A scikit-learn compatible implementation of the Adaptive Lasso algorithm for feature selection and regression.

## Overview

Adaptive Lasso is an extension of the standard Lasso method that provides improved feature selection properties through weighted L1 penalties. It assigns different weights to different coefficients in the L1 penalty, usually based on preliminary estimates of the coefficients.

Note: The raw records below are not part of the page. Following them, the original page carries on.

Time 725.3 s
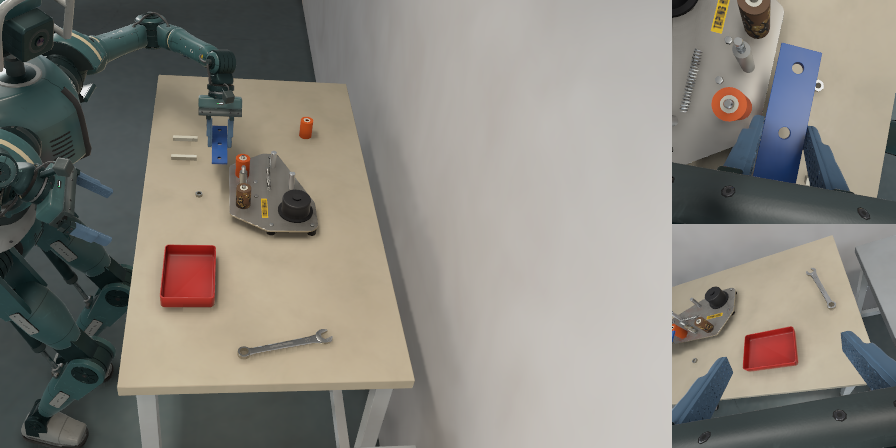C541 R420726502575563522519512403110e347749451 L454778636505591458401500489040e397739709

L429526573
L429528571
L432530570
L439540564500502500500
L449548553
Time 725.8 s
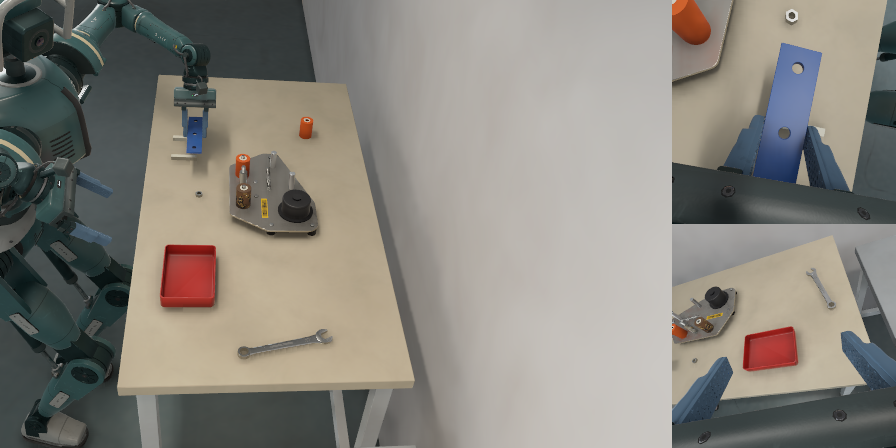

This implementation follows the scikit-learn API design and can be used as a drop-in replacement for other scikit-learn linear models.

## Installation

```bash
pip install adalasso
```

## Usage

```python
from adalasso import AdaptiveLasso
from sklearn.datasets import make_regression
from sklearn.model_selection import train_test_split

# Generate sample data
X, y = make_regression(n_samples=100, n_features=20, n_informative=5, random_state=42)
X_train, X_test, y_train, y_test = train_test_split(X, y, test_size=0.2)

# Initialize and fit the model
model = AdaptiveLasso(alpha=0.1, gamma=1.0)
model.fit(X_train, y_train)

# Make predictions
y_pred = model.predict(X_test)

# Access model coefficients
print("Coefficients:", model.coef_)
print("Intercept:", model.intercept_)
```

## Parameters

- `alpha`: Regularization strength
- `gamma`: Power parameter for the adaptive weights
- `fit_intercept`: Whether to calculate the intercept
- `max_iter`: Maximum number of iterations
- `tol`: Tolerance for optimization

See the class documentation for a full list of parameters.

## Development

### Running Tests

To run the tests, you'll need to install the development dependencies:

```bash
pip install pytest pytest-cov
```

Then run the tests with:

```bash
pytest --cov=adalasso adalasso/tests/
```

## Visualization Examples

### Regularization Path Comparison

The following figure shows how coefficients evolve with different regularization strengths for standard Lasso versus Adaptive Lasso:

![Adaptive Lasso Regularization Path](adaptive_lasso_regularization_path.png)

### Feature Selection Performance

This figure demonstrates how Adaptive Lasso performs better at selecting the correct number of non-zero features across different regularization strengths:

![Feature Selection vs Regularization](adaptive_lasso_feature_count.png)

## References

- Zou, H. (2006). The adaptive lasso and its oracle properties. Journal of the American Statistical Association, 101(476), 1418-1429.